Chris Farley and David Spade became famous on “Saturday Night Live” during the bulk of my college years. So, I was the perfect target age for films like “Tommy Boy” and “Black Sheep.” Farley’s later films (including the posthumous “Almost Heroes”) didn’t have the same luster as his first two outings with Spade, and were he not to have died, the two could have had a string of successful ventures as a new Martin and Lewis.

For me, “Tommy Boy” and “Black Sheep” will be linked forever. This is not just because both films featured very similar scenes (including some very funny moments while driving in a car) but also because they have been guilty pleasures of mine. Of course, if you don’t like either Farley or Spade as comedic actors, you’re going to turn your nose up at these movies. However, for the fan of the Farley/Spade formula, “Black Sheep” is a lot of fun.

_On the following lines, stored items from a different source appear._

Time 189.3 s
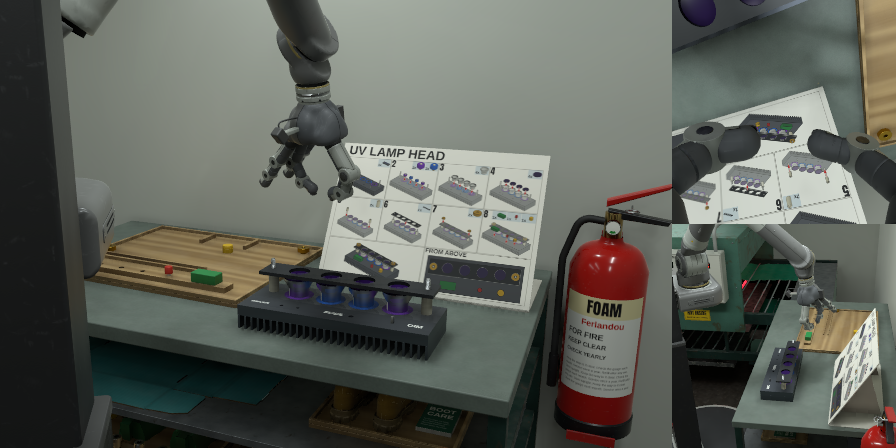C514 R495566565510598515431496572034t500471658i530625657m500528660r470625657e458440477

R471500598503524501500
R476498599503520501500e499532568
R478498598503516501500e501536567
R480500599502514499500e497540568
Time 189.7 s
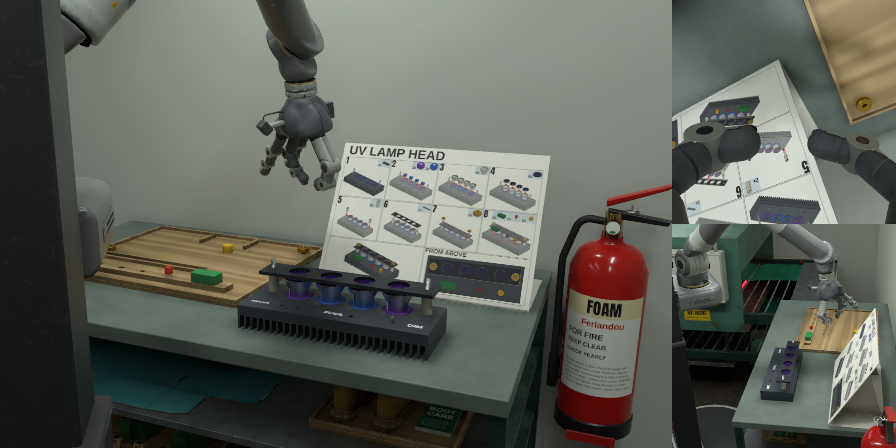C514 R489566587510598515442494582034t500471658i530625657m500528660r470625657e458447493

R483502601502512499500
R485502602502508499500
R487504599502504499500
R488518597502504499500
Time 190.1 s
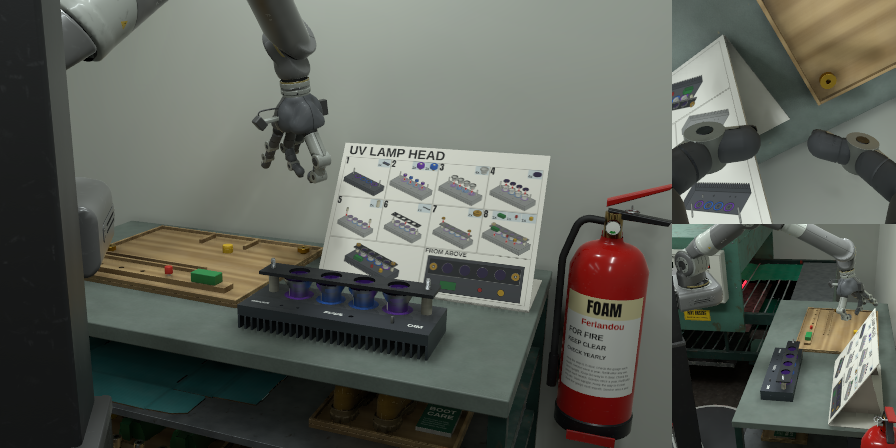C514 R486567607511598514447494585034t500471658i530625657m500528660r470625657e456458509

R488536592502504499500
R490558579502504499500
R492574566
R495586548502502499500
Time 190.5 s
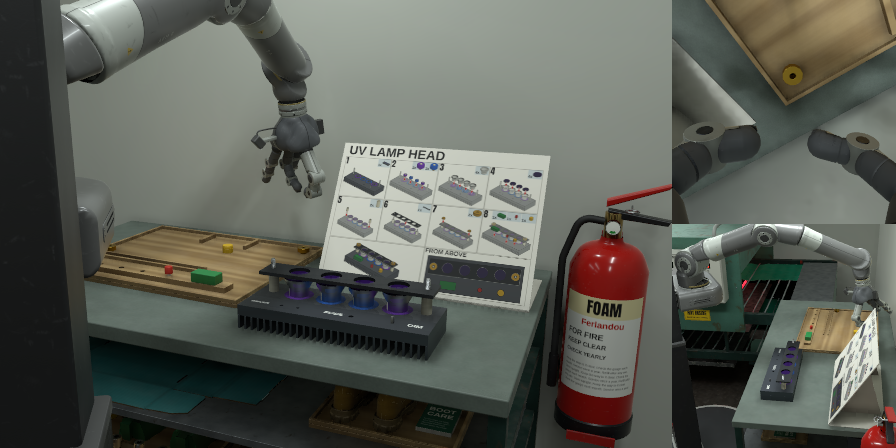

Chris Farley gives himself completely to this film, attacking it with the energy he did in his “Saturday Night Live” days. Made during the Clinton years, this film drew from plenty of pop culture references to both Roger Clinton and Billy Carter from two decades before. However, the character of Mike Donnelly is much more loveable than the lesser Clinton or Carter ever was.

“Black Sheep” may not be remembered as a masterful comedy classic, but for the college humor crowd with a relatively safe PG-13 rating, it’s a fun diversion.

As I mentioned earlier, this film was made during the Clinton era, which signified a younger culture in the Oval Office. Many films were made during Clinton’s reign (e.g., “Independence Day,” “Air Force One” and “An American President”) that represented Hollywood being enamored with the President. Whether characters showed up as Presidents or politicians on the road to being President, it was clear this was Hollywood’s fantasy of what they wanted Clinton to be.

Removed from the political culture of 1996, “Black Sheep” loses some of this tone, but it is a reminder of the unapologetic idolization of Clinton in the cinematic form. Conversely, Al Donnelly’s opponent’s political stance is never stated, but it’s clear she swings to the right and is vilified for it.

Sadly, there are no special features to this release of “Black Sheep.” Still, it’s worth a look if you want to seed your high definition video collection before DVDs disappear like 8-tracks and VHS.

Fans of Chris Farley and David Spade as a comedy team.